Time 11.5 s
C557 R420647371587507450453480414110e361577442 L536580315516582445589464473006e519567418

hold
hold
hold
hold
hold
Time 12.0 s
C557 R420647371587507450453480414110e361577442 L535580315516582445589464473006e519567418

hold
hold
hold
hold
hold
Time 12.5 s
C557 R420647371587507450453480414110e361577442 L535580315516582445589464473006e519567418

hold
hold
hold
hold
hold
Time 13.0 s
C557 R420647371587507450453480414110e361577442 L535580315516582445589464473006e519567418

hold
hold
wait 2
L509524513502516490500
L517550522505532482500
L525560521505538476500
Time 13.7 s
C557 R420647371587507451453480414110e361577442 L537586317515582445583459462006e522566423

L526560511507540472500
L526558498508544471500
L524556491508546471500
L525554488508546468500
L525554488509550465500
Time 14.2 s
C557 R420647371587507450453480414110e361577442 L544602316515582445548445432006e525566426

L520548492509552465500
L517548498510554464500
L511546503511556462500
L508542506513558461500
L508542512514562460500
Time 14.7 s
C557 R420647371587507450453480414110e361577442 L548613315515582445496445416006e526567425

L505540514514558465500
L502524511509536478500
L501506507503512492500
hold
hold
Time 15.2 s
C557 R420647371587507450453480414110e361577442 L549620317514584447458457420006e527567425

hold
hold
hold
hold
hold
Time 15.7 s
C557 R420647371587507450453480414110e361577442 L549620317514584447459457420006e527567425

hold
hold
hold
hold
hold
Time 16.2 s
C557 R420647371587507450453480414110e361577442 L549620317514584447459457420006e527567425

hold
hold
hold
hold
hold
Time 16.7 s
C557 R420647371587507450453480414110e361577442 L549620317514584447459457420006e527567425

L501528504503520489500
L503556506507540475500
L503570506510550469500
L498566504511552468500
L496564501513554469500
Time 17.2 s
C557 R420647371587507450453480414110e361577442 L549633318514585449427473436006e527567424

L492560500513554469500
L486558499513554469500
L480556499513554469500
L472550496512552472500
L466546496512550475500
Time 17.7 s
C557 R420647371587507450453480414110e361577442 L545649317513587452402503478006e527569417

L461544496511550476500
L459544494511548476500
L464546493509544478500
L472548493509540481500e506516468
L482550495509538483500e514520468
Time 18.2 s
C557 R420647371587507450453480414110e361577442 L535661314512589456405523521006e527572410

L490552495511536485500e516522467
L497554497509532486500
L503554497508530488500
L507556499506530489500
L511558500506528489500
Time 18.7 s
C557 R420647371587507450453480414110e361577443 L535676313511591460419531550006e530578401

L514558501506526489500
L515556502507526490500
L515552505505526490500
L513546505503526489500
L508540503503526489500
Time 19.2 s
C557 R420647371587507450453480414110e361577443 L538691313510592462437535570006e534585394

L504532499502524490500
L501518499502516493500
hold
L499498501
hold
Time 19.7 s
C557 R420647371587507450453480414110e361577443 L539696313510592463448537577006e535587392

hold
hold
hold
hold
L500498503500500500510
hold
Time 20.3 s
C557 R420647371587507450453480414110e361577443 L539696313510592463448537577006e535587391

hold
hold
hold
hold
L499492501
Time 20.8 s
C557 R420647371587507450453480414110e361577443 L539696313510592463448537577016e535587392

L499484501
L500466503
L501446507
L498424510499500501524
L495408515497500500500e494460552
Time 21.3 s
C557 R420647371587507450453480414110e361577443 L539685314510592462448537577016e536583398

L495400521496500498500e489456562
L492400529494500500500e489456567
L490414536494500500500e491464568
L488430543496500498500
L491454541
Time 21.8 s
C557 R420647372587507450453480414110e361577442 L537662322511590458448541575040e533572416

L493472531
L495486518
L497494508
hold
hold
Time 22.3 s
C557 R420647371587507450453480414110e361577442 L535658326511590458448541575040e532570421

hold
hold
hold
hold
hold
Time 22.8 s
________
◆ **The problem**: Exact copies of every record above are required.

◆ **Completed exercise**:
Time 11.5 s
C557 R420647371587507450453480414110e361577442 L536580315516582445589464473006e519567418

hold
hold
hold
hold
hold
Time 12.0 s
C557 R420647371587507450453480414110e361577442 L535580315516582445589464473006e519567418

hold
hold
hold
hold
hold
Time 12.5 s
C557 R420647371587507450453480414110e361577442 L535580315516582445589464473006e519567418

hold
hold
hold
hold
hold
Time 13.0 s
C557 R420647371587507450453480414110e361577442 L535580315516582445589464473006e519567418

hold
hold
wait 2
L509524513502516490500
L517550522505532482500
L525560521505538476500
Time 13.7 s
C557 R420647371587507451453480414110e361577442 L537586317515582445583459462006e522566423

L526560511507540472500
L526558498508544471500
L524556491508546471500
L525554488508546468500
L525554488509550465500
Time 14.2 s
C557 R420647371587507450453480414110e361577442 L544602316515582445548445432006e525566426

L520548492509552465500
L517548498510554464500
L511546503511556462500
L508542506513558461500
L508542512514562460500
Time 14.7 s
C557 R420647371587507450453480414110e361577442 L548613315515582445496445416006e526567425

L505540514514558465500
L502524511509536478500
L501506507503512492500
hold
hold
Time 15.2 s
C557 R420647371587507450453480414110e361577442 L549620317514584447458457420006e527567425

hold
hold
hold
hold
hold
Time 15.7 s
C557 R420647371587507450453480414110e361577442 L549620317514584447459457420006e527567425

hold
hold
hold
hold
hold
Time 16.2 s
C557 R420647371587507450453480414110e361577442 L549620317514584447459457420006e527567425

hold
hold
hold
hold
hold
Time 16.7 s
C557 R420647371587507450453480414110e361577442 L549620317514584447459457420006e527567425

L501528504503520489500
L503556506507540475500
L503570506510550469500
L498566504511552468500
L496564501513554469500
Time 17.2 s
C557 R420647371587507450453480414110e361577442 L549633318514585449427473436006e527567424

L492560500513554469500
L486558499513554469500
L480556499513554469500
L472550496512552472500
L466546496512550475500
Time 17.7 s
C557 R420647371587507450453480414110e361577442 L545649317513587452402503478006e527569417

L461544496511550476500
L459544494511548476500
L464546493509544478500
L472548493509540481500e506516468
L482550495509538483500e514520468
Time 18.2 s
C557 R420647371587507450453480414110e361577442 L535661314512589456405523521006e527572410

L490552495511536485500e516522467
L497554497509532486500
L503554497508530488500
L507556499506530489500
L511558500506528489500
Time 18.7 s
C557 R420647371587507450453480414110e361577443 L535676313511591460419531550006e530578401

L514558501506526489500
L515556502507526490500
L515552505505526490500
L513546505503526489500
L508540503503526489500
Time 19.2 s
C557 R420647371587507450453480414110e361577443 L538691313510592462437535570006e534585394

L504532499502524490500
L501518499502516493500
hold
L499498501
hold
Time 19.7 s
C557 R420647371587507450453480414110e361577443 L539696313510592463448537577006e535587392

hold
hold
hold
hold
L500498503500500500510
hold
Time 20.3 s
C557 R420647371587507450453480414110e361577443 L539696313510592463448537577006e535587391

hold
hold
hold
hold
L499492501
Time 20.8 s
C557 R420647371587507450453480414110e361577443 L539696313510592463448537577016e535587392

L499484501
L500466503
L501446507
L498424510499500501524
L495408515497500500500e494460552
Time 21.3 s
C557 R420647371587507450453480414110e361577443 L539685314510592462448537577016e536583398

L495400521496500498500e489456562
L492400529494500500500e489456567
L490414536494500500500e491464568
L488430543496500498500
L491454541
Time 21.8 s
C557 R420647372587507450453480414110e361577442 L537662322511590458448541575040e533572416

L493472531
L495486518
L497494508
hold
hold
Time 22.3 s
C557 R420647371587507450453480414110e361577442 L535658326511590458448541575040e532570421

hold
hold
hold
hold
hold
Time 22.8 s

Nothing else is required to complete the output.